To me, this is a contrast to inference in language, which is very fuzzy: if I start a sentence with “I am going to the store today,” then there are many ways to complete the sentence that would be acceptable, and an LLM will do a great job at generating them. However, if you have a sentence like “94 + 281 * 289 =” then there is only one precise way to complete it (in simplified form).
The notion that GPT can use its language inference capabilities to do symbolic reasoning is something I address toward the end of the piece, in the section “A Dumb Turing Machine”.
For example, “2 + 6 + 9 + 87 + 57” is a sequence of length 5.
If you wanted to test this formally, you could follow the approach of certain academic papers, run your own LLM, and then observe which neurons are activated when processing a given token.

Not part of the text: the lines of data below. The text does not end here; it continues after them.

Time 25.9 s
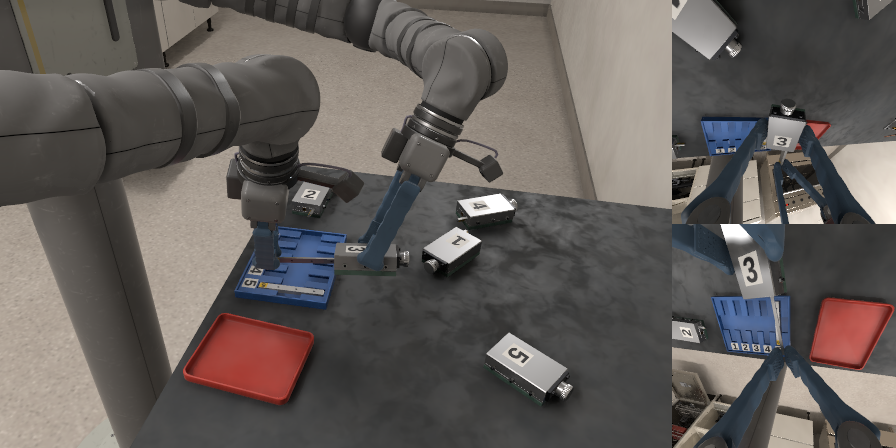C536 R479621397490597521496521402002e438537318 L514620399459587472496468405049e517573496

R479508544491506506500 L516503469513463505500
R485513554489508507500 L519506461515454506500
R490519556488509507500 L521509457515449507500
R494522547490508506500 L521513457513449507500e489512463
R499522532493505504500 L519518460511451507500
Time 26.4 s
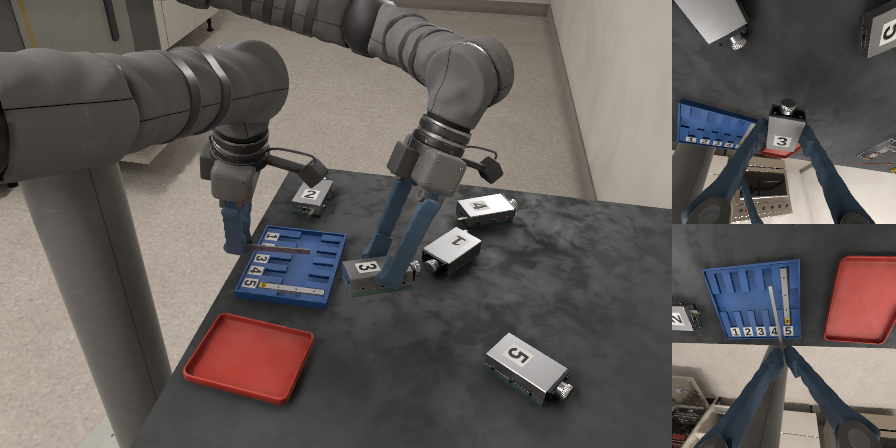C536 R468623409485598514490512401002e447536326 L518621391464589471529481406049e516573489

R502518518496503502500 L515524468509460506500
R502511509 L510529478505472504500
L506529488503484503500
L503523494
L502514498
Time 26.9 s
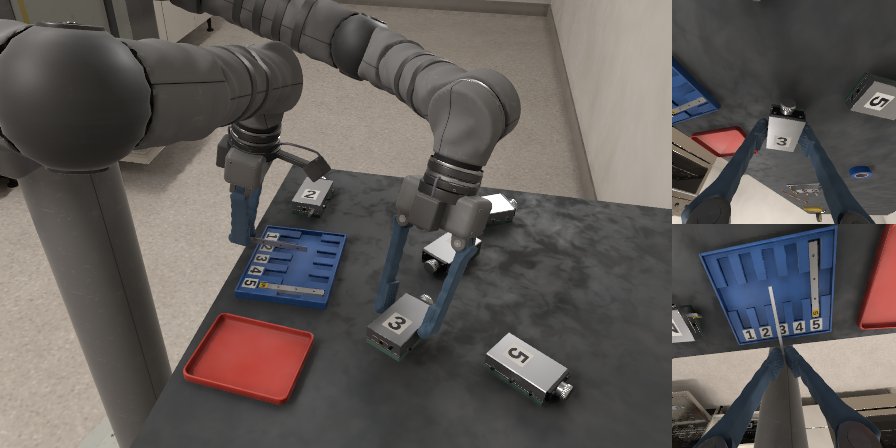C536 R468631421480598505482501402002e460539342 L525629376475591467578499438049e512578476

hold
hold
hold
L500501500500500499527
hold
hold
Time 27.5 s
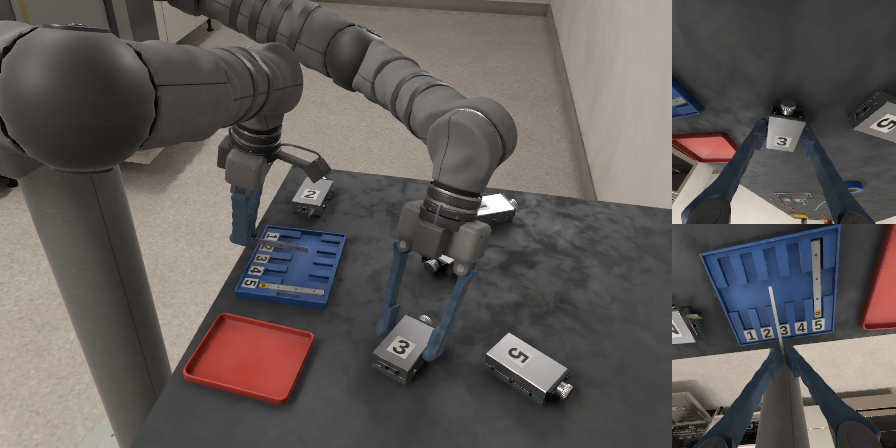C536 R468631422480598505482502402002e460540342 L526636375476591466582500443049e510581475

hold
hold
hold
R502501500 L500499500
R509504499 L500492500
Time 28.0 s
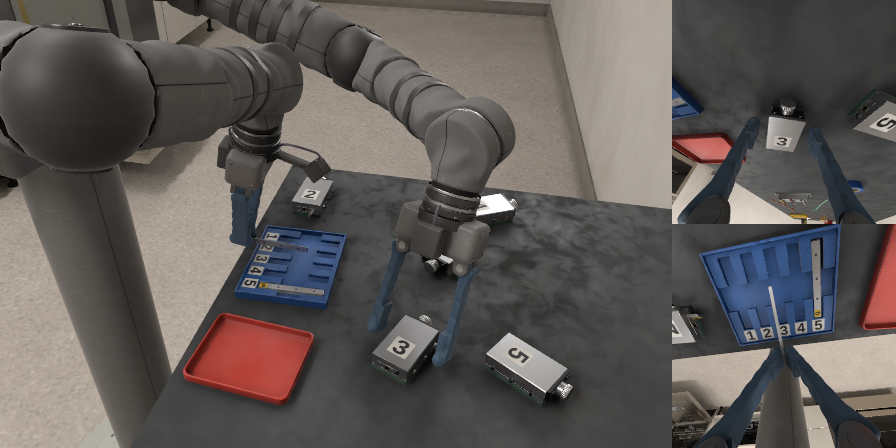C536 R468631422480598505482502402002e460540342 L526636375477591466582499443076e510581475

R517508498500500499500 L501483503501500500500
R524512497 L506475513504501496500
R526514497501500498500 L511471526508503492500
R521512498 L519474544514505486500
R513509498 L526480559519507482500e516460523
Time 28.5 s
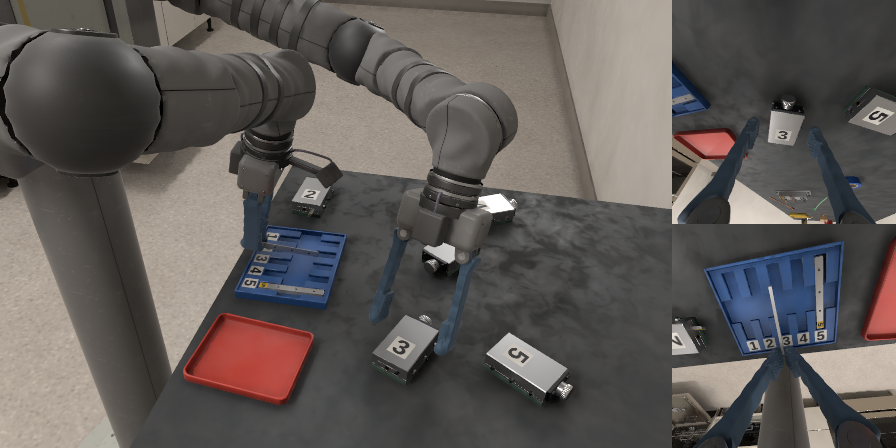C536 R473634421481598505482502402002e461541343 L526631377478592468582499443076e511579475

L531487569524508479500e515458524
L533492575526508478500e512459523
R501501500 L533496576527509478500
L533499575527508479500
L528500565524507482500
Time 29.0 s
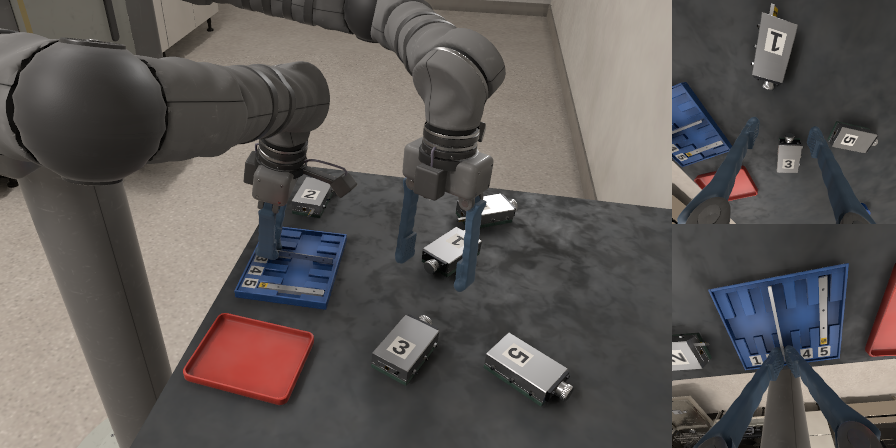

Another potential implication is that the sum-syntax might work better because it’s just fewer tokens/symbols overall?
For example, translating from Polish to French, or converting CSV to JSON.
I say “the results of actual addition” because it is not clear that it is approximating addition as in the symbolic reasoning process. (By way of hyperbolic example, a lucky guess does not approximate the execution of a specific process; at best, it may approximate the results.)